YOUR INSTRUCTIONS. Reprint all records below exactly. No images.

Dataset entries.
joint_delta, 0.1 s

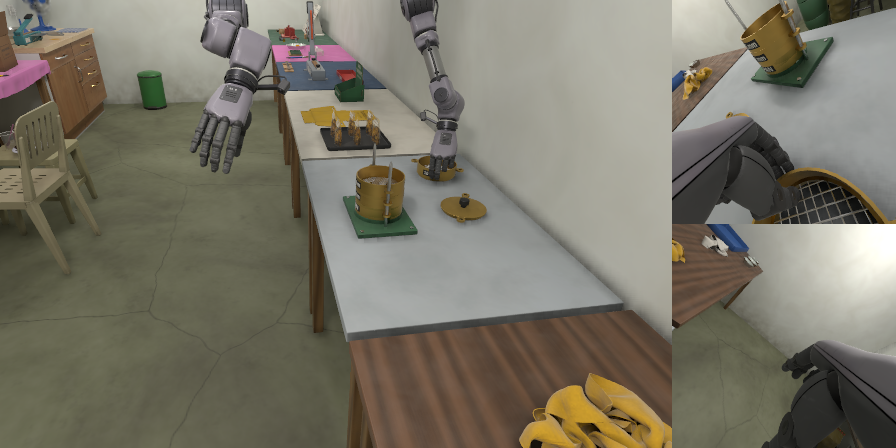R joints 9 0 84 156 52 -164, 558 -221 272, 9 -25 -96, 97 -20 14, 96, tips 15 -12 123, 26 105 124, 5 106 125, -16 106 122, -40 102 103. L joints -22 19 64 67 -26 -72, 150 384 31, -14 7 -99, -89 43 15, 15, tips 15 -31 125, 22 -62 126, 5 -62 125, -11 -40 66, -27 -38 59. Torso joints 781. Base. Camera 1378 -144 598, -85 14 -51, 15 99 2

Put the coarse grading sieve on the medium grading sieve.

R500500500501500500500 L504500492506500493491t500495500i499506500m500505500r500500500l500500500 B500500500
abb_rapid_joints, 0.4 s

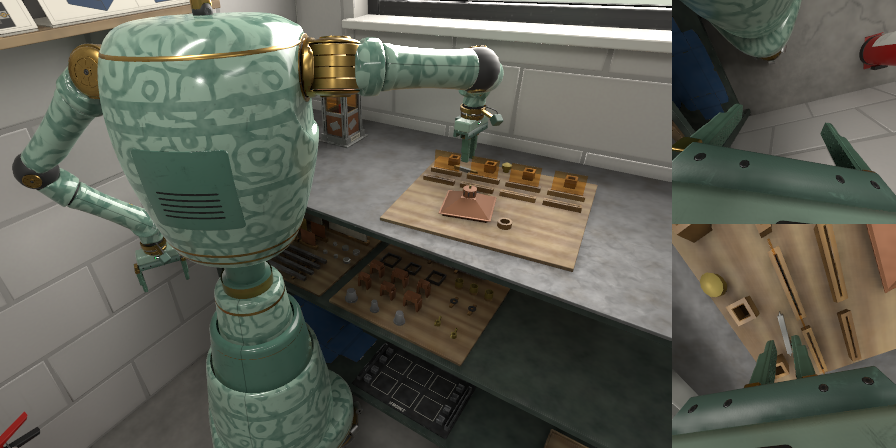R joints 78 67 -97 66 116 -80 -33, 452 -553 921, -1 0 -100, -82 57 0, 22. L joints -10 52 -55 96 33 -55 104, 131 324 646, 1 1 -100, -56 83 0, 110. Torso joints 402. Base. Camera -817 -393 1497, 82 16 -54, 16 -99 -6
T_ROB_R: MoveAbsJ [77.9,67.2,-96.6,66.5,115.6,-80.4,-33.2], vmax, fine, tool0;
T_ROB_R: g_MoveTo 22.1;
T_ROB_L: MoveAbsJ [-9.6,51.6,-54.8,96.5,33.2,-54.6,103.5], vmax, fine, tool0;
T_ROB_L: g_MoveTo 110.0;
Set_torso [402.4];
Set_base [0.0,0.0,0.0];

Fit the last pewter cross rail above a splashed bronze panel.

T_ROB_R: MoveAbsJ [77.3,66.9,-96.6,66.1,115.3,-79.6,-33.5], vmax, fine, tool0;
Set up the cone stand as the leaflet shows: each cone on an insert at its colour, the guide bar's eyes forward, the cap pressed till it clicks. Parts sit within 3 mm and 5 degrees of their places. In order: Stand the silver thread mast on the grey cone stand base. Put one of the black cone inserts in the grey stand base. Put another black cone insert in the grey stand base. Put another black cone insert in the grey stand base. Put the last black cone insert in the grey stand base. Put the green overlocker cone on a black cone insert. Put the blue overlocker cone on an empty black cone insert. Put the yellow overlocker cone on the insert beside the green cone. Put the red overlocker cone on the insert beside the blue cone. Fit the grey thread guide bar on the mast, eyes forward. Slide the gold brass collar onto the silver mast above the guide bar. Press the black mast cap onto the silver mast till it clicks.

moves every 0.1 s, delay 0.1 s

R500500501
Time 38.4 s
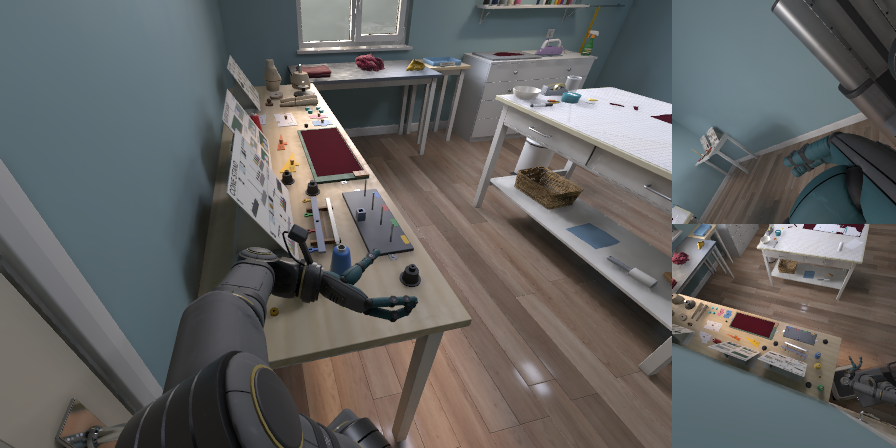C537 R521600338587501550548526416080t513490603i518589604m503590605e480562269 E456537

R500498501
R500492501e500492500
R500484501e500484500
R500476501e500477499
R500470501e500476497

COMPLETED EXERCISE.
joint_delta, 0.1 s

R joints 9 0 84 156 52 -164, 558 -221 272, 9 -25 -96, 97 -20 14, 96, tips 15 -12 123, 26 105 124, 5 106 125, -16 106 122, -40 102 103. L joints -22 19 64 67 -26 -72, 150 384 31, -14 7 -99, -89 43 15, 15, tips 15 -31 125, 22 -62 126, 5 -62 125, -11 -40 66, -27 -38 59. Torso joints 781. Base. Camera 1378 -144 598, -85 14 -51, 15 99 2

Put the coarse grading sieve on the medium grading sieve.

R500500500501500500500 L504500492506500493491t500495500i499506500m500505500r500500500l500500500 B500500500
abb_rapid_joints, 0.4 s

R joints 78 67 -97 66 116 -80 -33, 452 -553 921, -1 0 -100, -82 57 0, 22. L joints -10 52 -55 96 33 -55 104, 131 324 646, 1 1 -100, -56 83 0, 110. Torso joints 402. Base. Camera -817 -393 1497, 82 16 -54, 16 -99 -6
T_ROB_R: MoveAbsJ [77.9,67.2,-96.6,66.5,115.6,-80.4,-33.2], vmax, fine, tool0;
T_ROB_R: g_MoveTo 22.1;
T_ROB_L: MoveAbsJ [-9.6,51.6,-54.8,96.5,33.2,-54.6,103.5], vmax, fine, tool0;
T_ROB_L: g_MoveTo 110.0;
Set_torso [402.4];
Set_base [0.0,0.0,0.0];

Fit the last pewter cross rail above a splashed bronze panel.

T_ROB_R: MoveAbsJ [77.3,66.9,-96.6,66.1,115.3,-79.6,-33.5], vmax, fine, tool0;
Set up the cone stand as the leaflet shows: each cone on an insert at its colour, the guide bar's eyes forward, the cap pressed till it clicks. Parts sit within 3 mm and 5 degrees of their places. In order: Stand the silver thread mast on the grey cone stand base. Put one of the black cone inserts in the grey stand base. Put another black cone insert in the grey stand base. Put another black cone insert in the grey stand base. Put the last black cone insert in the grey stand base. Put the green overlocker cone on a black cone insert. Put the blue overlocker cone on an empty black cone insert. Put the yellow overlocker cone on the insert beside the green cone. Put the red overlocker cone on the insert beside the blue cone. Fit the grey thread guide bar on the mast, eyes forward. Slide the gold brass collar onto the silver mast above the guide bar. Press the black mast cap onto the silver mast till it clicks.

moves every 0.1 s, delay 0.1 s

R500500501
Time 38.4 s
C537 R521600338587501550548526416080t513490603i518589604m503590605e480562269 E456537

R500498501
R500492501e500492500
R500484501e500484500
R500476501e500477499
R500470501e500476497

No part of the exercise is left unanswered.